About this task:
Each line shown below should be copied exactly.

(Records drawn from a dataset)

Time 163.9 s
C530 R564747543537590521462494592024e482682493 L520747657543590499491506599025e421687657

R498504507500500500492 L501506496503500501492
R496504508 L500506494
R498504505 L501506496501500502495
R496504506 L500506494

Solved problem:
Time 163.9 s
C530 R564747543537590521462494592024e482682493 L520747657543590499491506599025e421687657

R498504507500500500492 L501506496503500501492
R496504508 L500506494
R498504505 L501506496501500502495
R496504506 L500506494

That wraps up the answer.